The important rule of the c/c++ language states that a written program must contain at least one function and it must be called "main()". As you can see in the example, we have functions named "setup()" and "loop()", but the "main()" function seems to be missing. By looking at the two functions in the Arduino IDE, we can conclude that something is hidden from us, and that is primarily the "main()" function. What is the truth when, on the other hand, it is a lie? Here is the "main()" function located at: "C:\Program Files (x86)\Arduino\hardware\arduino\cores\arduino\main.cpp".

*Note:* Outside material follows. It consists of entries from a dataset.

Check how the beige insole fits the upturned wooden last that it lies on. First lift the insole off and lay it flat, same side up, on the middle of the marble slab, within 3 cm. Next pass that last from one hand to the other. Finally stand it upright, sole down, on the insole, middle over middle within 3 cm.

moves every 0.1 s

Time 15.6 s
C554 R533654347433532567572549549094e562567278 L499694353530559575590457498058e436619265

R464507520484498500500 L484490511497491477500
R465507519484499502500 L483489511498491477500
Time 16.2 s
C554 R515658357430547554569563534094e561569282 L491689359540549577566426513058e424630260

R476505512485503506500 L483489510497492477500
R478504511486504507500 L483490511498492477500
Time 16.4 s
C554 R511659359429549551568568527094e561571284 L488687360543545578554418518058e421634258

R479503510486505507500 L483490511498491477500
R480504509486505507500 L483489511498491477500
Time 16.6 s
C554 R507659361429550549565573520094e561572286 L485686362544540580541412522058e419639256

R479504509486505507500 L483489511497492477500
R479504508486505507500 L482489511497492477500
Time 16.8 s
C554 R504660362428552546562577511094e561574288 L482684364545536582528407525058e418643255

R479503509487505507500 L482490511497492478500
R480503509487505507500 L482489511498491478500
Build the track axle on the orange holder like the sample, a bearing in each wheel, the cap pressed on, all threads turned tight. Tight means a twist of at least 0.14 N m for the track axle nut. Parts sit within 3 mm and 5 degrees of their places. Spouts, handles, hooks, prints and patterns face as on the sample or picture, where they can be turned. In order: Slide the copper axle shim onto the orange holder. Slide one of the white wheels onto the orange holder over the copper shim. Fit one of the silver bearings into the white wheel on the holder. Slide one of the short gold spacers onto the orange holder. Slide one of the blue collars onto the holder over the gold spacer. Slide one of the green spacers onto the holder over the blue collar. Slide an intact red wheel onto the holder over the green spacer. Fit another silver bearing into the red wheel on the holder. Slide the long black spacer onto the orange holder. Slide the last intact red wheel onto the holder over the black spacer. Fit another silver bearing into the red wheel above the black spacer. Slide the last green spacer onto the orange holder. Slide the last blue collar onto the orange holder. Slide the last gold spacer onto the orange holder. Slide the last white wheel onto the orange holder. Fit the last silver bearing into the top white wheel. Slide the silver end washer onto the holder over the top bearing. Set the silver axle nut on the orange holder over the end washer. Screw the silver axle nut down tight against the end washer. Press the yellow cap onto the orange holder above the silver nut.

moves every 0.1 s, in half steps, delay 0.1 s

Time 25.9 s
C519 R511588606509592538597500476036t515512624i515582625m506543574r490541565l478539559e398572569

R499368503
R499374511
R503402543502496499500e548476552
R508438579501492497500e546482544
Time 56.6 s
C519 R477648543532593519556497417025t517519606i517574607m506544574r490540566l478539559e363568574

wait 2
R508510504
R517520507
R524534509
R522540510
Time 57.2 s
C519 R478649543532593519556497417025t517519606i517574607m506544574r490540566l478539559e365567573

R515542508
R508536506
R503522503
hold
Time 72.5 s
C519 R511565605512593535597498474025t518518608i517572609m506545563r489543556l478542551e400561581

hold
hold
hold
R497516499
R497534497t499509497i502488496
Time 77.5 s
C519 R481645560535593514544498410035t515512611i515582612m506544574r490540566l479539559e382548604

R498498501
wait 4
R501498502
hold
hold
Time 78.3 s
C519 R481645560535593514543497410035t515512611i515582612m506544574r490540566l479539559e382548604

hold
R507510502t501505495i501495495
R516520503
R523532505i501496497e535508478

It is not possible to write a program in the C/C++ programming language without having a function called "main()". The shortest C/C++ program looks like this: "int main() { }" and consists of the only required function main(). Yes, Arduino IDE wrote the most important function "main()" without our knowledge, and gave us the functions "setup()" and "loop()". In the main() function, you can find a call to a completely new function called init();, which sets up the AVR architecture, its registers, counters, analog-to-digital converter... How did Arduino programmers know how to set up the microcontroller? They didn't know, they set it up as best they could and ignored 90% of the microcontroller's capabilities. I am appalled by the fact that they set 16-bit counters in an 8-bit mode and ran them at low frequencies. It's like driving a car at 2 km/h, and no one can dispute that you're still moving. I know you expect an explanation of terms such as counter, function, register, setup(), loop(), main(), and many other things I've written, but you'll have to be patient.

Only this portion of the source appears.